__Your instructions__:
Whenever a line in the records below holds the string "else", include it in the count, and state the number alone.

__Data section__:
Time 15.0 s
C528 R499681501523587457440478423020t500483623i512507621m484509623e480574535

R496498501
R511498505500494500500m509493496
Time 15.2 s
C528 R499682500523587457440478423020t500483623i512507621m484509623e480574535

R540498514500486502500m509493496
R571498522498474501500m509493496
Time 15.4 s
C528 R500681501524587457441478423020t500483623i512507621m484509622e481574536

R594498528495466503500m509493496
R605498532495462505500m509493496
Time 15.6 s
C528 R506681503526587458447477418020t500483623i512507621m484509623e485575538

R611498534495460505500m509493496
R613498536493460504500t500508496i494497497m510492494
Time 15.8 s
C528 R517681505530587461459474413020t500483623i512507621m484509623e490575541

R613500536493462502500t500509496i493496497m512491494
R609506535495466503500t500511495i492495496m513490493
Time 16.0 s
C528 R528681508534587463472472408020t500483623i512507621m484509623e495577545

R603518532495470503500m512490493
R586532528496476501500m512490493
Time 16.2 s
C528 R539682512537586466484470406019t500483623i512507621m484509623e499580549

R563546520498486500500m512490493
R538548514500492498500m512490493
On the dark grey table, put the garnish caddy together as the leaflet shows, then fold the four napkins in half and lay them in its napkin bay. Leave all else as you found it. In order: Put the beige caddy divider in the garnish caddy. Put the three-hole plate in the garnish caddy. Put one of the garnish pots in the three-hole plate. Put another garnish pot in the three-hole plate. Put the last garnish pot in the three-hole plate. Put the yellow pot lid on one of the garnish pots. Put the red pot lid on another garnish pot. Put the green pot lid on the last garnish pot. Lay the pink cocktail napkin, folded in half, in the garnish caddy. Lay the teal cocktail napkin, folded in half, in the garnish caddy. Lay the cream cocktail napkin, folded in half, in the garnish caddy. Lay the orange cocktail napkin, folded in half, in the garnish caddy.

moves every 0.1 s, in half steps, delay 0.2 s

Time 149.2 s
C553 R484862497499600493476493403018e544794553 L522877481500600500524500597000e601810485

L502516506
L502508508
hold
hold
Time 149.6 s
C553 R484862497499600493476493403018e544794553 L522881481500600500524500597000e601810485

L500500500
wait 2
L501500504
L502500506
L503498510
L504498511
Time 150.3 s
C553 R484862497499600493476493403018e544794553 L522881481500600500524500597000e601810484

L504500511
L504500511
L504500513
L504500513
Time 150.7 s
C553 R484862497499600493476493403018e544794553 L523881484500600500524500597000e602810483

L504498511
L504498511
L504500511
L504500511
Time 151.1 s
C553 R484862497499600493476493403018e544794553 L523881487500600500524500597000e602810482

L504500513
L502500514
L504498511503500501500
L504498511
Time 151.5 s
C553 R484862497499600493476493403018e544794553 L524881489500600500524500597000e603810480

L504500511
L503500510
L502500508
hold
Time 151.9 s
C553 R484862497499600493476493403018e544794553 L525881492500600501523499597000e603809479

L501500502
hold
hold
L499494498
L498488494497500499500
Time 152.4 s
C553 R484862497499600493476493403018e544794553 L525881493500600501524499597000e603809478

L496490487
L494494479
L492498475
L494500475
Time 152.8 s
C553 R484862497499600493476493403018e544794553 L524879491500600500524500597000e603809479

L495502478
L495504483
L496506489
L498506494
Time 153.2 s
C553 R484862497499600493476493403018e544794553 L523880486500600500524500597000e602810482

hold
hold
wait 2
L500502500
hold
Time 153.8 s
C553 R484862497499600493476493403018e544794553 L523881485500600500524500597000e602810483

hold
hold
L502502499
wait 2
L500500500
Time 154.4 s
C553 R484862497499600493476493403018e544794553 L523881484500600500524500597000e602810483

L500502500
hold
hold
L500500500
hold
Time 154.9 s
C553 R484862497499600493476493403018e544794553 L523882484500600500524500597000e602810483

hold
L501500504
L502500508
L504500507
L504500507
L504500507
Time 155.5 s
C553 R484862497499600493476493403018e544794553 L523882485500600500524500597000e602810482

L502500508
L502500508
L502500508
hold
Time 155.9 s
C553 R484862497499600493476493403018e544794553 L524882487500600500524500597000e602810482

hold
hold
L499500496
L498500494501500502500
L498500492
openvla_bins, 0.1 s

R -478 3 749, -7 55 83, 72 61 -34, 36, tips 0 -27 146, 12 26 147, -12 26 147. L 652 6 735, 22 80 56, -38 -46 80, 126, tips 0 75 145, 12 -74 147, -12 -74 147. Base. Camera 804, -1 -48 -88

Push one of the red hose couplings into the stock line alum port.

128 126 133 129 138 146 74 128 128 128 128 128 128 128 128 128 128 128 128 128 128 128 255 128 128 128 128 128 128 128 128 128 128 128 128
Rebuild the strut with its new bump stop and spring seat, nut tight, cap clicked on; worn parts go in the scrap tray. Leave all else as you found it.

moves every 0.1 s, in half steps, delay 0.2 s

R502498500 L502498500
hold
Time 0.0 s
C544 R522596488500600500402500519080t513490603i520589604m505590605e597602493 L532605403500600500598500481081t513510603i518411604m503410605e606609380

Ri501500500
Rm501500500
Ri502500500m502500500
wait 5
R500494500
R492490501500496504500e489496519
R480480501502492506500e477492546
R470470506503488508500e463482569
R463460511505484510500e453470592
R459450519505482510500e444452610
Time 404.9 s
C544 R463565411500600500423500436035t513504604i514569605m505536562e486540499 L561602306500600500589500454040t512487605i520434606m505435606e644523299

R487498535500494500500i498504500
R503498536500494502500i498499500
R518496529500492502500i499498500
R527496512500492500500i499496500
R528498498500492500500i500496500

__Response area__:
2